Leibniz expresaba de manera ejemplar este estado de crisis que vuelvea lazar el pensamiento cuando cree uno que todo está casi resuelto:se creía uno en puerto seguro, pero se encuentra lanzado ahora en plena mar.Deluze, G. Michel Foucault, filósofo (1988)
Se escucha en diferentes ámbitos invocar la importancia de que el psicoanálisis resista el embate del creciente individualismo producto del neoliberalismo globalizado. Sin embargo es posible que el desafío actual del psicoanálisis sea poder pensar sus propios obstáculos y limitaciones, sus vigencias tanto como sus desactualizaciones más que endurecer sus resistencias. Existe siempre el riesgo que la peste que Freud traía a América se convierta en política conservadora, deje de diseminarse y proliferar por los intersticios y se convierta en disciplinado cultivo; a menudo, los discursos que se oponen a rozar sus fundamentos esgrimiendo el peligro del derrumbe y consagrando su edificio teórico como mausoleo derivan hacia esa orilla. Suponer que debemos mantener nuestros pies firmes dentro del plato de la teoría y la práctica psicoanalítica, implica cartografiar con firmeza esos bordes y definir con precisión el género al que pertenecen las teorías y prácticas psicoanalíticas. Sin embargo, tiendo a pensar que el suelo histórico-social donde nuestras teorizaciones se suscitan y se inscriben tanto como las preguntas que nos impulsan a pensar se generan en la actualidad y no provienen de una esencia humana atemporal.

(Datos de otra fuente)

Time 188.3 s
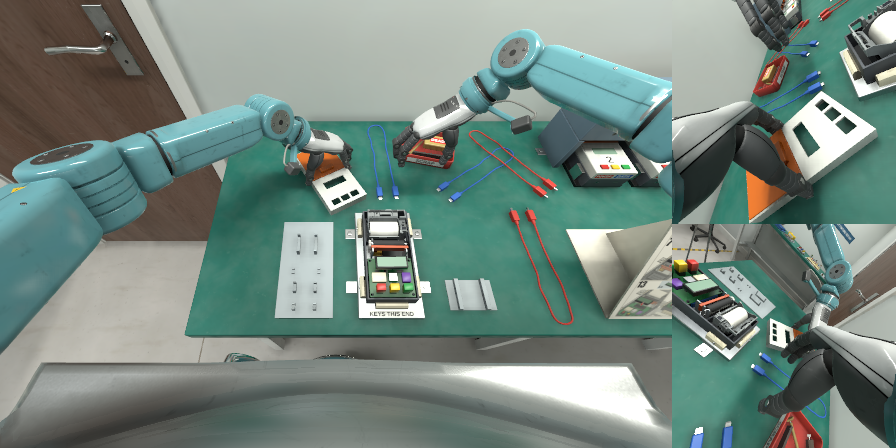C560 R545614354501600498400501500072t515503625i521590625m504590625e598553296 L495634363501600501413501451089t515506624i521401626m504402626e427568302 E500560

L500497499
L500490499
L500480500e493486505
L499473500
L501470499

Claro que este modo de pensar pone en cuestión todo un largo procedimiento, establecido a lo largo de muchos siglos, que ha moldeado nuestros modos de construir la realidad e interrogarnos acerca de ella. Por ejemplo, para Aristóteles –y, agrego, desde él-, definir algo significa proporcionar un género y una diferencia específica; género + diferencia circunscriben la especie. La diferencia específica inscribe la diferencia en la identidad de un género, consolidando su sustantividad. Aristóteles dice que el ser se dice de muchas maneras y señala diez categorías. Estas diez categorías son un armado de cómo concebimos linguísticamente, cómo pensamos y cómo se da la realidad. Pero Aristóteles dice algo más, dice que el ser se dice de muchas maneras, pero la manera primordial de decirse el ser es la sustancia, el sustantivo. Lo que dice lo que algo es, es el sustantivo. Por ejemplo: inconsciente; luego puede uno agregar reprimido, originario, descriptivo, sistémico. Por ejemplo: psicoanálisis y también puede uno luego agregar de niños, de grupos, con familias y parejas, clásico, lacaniano, americano, etc. Presuponemos, siempre, una continuidad entre el sustantivo y sus atributos forjada sobre una unidad de concepto que permite establecer sus umbrales de semejanza y diferencia, dentro de los cuales el concepto conserva su identidad. Nuestro sistema de pensamiento queda fuertemente alterado cuando nos dejamos afectar por variaciones sin constancia de objeto ni continuidad de sentido. No es fácil conmover esta perspectiva y hacerle lugar a una diferencia que se escape de las categorías razonables y componibles de lo uno y lo múltiple, de las partes y el todo.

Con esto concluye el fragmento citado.